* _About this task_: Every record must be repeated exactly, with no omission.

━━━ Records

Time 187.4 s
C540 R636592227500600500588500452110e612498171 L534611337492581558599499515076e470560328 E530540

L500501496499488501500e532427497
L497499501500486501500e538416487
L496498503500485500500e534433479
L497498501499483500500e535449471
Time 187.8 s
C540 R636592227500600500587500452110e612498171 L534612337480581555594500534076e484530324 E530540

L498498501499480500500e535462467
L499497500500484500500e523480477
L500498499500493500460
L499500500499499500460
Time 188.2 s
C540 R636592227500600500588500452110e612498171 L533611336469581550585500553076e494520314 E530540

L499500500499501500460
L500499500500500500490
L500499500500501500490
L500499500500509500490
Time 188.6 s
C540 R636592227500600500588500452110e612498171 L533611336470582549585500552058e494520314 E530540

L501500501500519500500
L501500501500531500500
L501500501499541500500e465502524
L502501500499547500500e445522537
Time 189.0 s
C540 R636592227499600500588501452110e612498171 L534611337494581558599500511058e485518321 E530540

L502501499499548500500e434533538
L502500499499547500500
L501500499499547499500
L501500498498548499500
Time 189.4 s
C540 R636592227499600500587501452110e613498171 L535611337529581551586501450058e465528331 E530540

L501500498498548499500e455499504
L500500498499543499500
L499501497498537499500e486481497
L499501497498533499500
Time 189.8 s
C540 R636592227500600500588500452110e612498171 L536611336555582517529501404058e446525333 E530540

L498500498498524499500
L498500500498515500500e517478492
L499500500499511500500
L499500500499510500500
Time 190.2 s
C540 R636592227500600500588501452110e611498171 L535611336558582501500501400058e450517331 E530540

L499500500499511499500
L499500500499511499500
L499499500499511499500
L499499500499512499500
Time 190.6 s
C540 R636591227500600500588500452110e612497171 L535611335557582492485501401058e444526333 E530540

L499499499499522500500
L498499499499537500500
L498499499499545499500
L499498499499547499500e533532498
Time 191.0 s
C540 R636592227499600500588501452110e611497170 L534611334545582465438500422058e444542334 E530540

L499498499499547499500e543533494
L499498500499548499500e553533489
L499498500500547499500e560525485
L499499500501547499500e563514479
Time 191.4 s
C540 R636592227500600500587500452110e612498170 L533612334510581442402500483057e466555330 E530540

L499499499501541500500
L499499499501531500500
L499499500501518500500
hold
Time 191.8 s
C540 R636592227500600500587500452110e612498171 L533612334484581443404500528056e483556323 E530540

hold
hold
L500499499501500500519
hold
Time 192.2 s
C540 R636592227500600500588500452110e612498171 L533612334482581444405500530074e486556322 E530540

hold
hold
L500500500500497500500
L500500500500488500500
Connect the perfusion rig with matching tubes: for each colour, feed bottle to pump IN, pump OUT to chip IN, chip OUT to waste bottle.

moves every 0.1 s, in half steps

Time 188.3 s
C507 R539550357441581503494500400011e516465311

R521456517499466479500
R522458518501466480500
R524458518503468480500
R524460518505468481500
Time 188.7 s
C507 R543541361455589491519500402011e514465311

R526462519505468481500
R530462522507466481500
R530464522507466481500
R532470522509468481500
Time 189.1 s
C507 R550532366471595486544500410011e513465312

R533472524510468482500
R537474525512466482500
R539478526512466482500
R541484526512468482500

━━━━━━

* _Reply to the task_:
Time 187.4 s
C540 R636592227500600500588500452110e612498171 L534611337492581558599499515076e470560328 E530540

L500501496499488501500e532427497
L497499501500486501500e538416487
L496498503500485500500e534433479
L497498501499483500500e535449471
Time 187.8 s
C540 R636592227500600500587500452110e612498171 L534612337480581555594500534076e484530324 E530540

L498498501499480500500e535462467
L499497500500484500500e523480477
L500498499500493500460
L499500500499499500460
Time 188.2 s
C540 R636592227500600500588500452110e612498171 L533611336469581550585500553076e494520314 E530540

L499500500499501500460
L500499500500500500490
L500499500500501500490
L500499500500509500490
Time 188.6 s
C540 R636592227500600500588500452110e612498171 L533611336470582549585500552058e494520314 E530540

L501500501500519500500
L501500501500531500500
L501500501499541500500e465502524
L502501500499547500500e445522537
Time 189.0 s
C540 R636592227499600500588501452110e612498171 L534611337494581558599500511058e485518321 E530540

L502501499499548500500e434533538
L502500499499547500500
L501500499499547499500
L501500498498548499500
Time 189.4 s
C540 R636592227499600500587501452110e613498171 L535611337529581551586501450058e465528331 E530540

L501500498498548499500e455499504
L500500498499543499500
L499501497498537499500e486481497
L499501497498533499500
Time 189.8 s
C540 R636592227500600500588500452110e612498171 L536611336555582517529501404058e446525333 E530540

L498500498498524499500
L498500500498515500500e517478492
L499500500499511500500
L499500500499510500500
Time 190.2 s
C540 R636592227500600500588501452110e611498171 L535611336558582501500501400058e450517331 E530540

L499500500499511499500
L499500500499511499500
L499499500499511499500
L499499500499512499500
Time 190.6 s
C540 R636591227500600500588500452110e612497171 L535611335557582492485501401058e444526333 E530540

L499499499499522500500
L498499499499537500500
L498499499499545499500
L499498499499547499500e533532498
Time 191.0 s
C540 R636592227499600500588501452110e611497170 L534611334545582465438500422058e444542334 E530540

L499498499499547499500e543533494
L499498500499548499500e553533489
L499498500500547499500e560525485
L499499500501547499500e563514479
Time 191.4 s
C540 R636592227500600500587500452110e612498170 L533612334510581442402500483057e466555330 E530540

L499499499501541500500
L499499499501531500500
L499499500501518500500
hold
Time 191.8 s
C540 R636592227500600500587500452110e612498171 L533612334484581443404500528056e483556323 E530540

hold
hold
L500499499501500500519
hold
Time 192.2 s
C540 R636592227500600500588500452110e612498171 L533612334482581444405500530074e486556322 E530540

hold
hold
L500500500500497500500
L500500500500488500500
Connect the perfusion rig with matching tubes: for each colour, feed bottle to pump IN, pump OUT to chip IN, chip OUT to waste bottle.

moves every 0.1 s, in half steps

Time 188.3 s
C507 R539550357441581503494500400011e516465311

R521456517499466479500
R522458518501466480500
R524458518503468480500
R524460518505468481500
Time 188.7 s
C507 R543541361455589491519500402011e514465311

R526462519505468481500
R530462522507466481500
R530464522507466481500
R532470522509468481500
Time 189.1 s
C507 R550532366471595486544500410011e513465312

R533472524510468482500
R537474525512466482500
R539478526512466482500
R541484526512468482500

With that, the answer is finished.